Database Overview

The IDhub database is where all the validated and curated data is stored. Understanding the basic structure of the database will help you find the information you need. This guide provides a simplified overview of the most important tables and how they connect.

The Subject-Centric Model

The entire database is designed around a subject-centric model. This means that almost every piece of data can be traced back to a unique individual, who is identified by a Global Subject ID (GSID).

Learn more about the purpose and scope of GSIDs in the What is a GSID? guide.

graph TD
    subgraph "Core Subject Data"
        A[subjects]
        B[local_subject_ids]
    end

    subgraph "Sample & Assay Data"
        C[genotype]
        D[sequence]
        E[specimen]
        F[...]
    end

    A -- "has GSID" --> B
    A -- "links to" --> C
    A -- "links to" --> D
    A -- "links to" --> E

    style A fill:#4CAF50,stroke:#333,stroke-width:2px

Key Tables Explained

Here are the most important tables and what they contain.

Table: subjects

This is the most important table in the database. It is the central registry for every individual.
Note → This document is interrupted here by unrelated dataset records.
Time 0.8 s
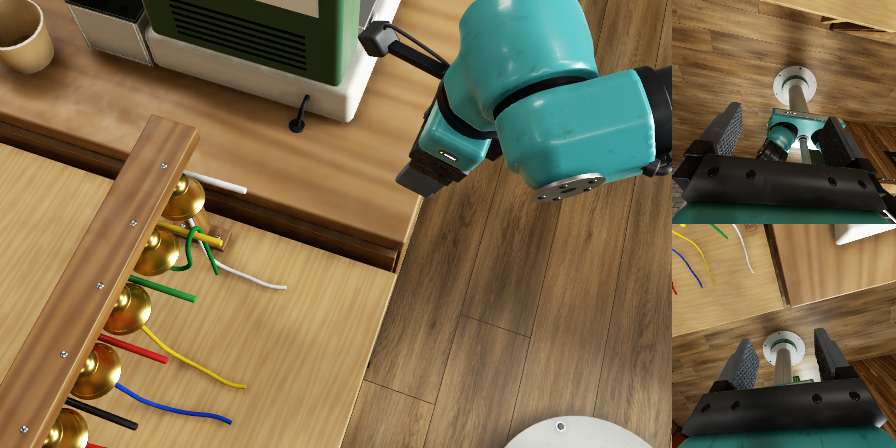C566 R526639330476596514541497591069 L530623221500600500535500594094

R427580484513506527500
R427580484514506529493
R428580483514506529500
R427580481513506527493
Purpose: To store the master list of all subjects in IDhub.
Key Columns:
- global_subject_id (GSID): The unique, permanent identifier for a subject across all projects and centers. This is the primary key you will use to link data together.
- center_id: The ID of the center that registered the subject.
- withdrawn: A flag indicating if the subject has withdrawn consent.
- created_by: The source system or process that created the subject record in the IDhub.

Table: local_subject_ids

A single subject might have many different identifiers across different studies or data management systems (e.g., a "consortium ID", a "local ID"). This table connects all of those local IDs back to a single GSID.

Purpose: To link various local identifiers to the one true Global Subject ID.
Key Columns:
- global_subject_id: The GSID the local ID belongs to.
- local_subject_id: The original identifier from the source system (e.g., A000101-130001).
- identifier_type: The type of local ID (e.g., consortium_id, local_id).
- center_id: The center that this subject was recruited by.

How to use this table

If you have a local ID and need to find the subject's GSID, you can search this table for the local_subject_id to find the corresponding global_subject_id.

Sample & Assay Tables (genotype, sequence, lcl, specimen, etc.)

These tables contain information about the specific biological samples collected from subjects and the assays performed on them. Each table is dedicated to a specific data type.

Purpose: To store inventory, metadata, and results for different data types.
Common Key Columns:
- global_subject_id: The GSID of the subject from whom the sample was taken. This links the data back to the subjects table.
- A unique identifier for the specific data entry (e.g., genotype_id, sample_id).

Example: genotype Table

Contains: Information about a subject's genotype array data.
Example Columns: genotype_id, genotyping_project, genotyping_barcode.

How the Tables Relate

Understanding the relationships between these tables is key to making sense of the data.

Finding All Data for a Subject

You can find all the different types of data for a single subject by using their global_subject_id.

Start with a global_subject_id from the subjects table.
Use that GSID to search in the genotype table to find all their genotype records.
Use that same GSID to search in the sequence table to find all their sequencing records.
...and so on for all other data tables.

This subject-centric design ensures that all data related to an individual can be easily aggregated and analyzed, even if it comes from different sources at different times.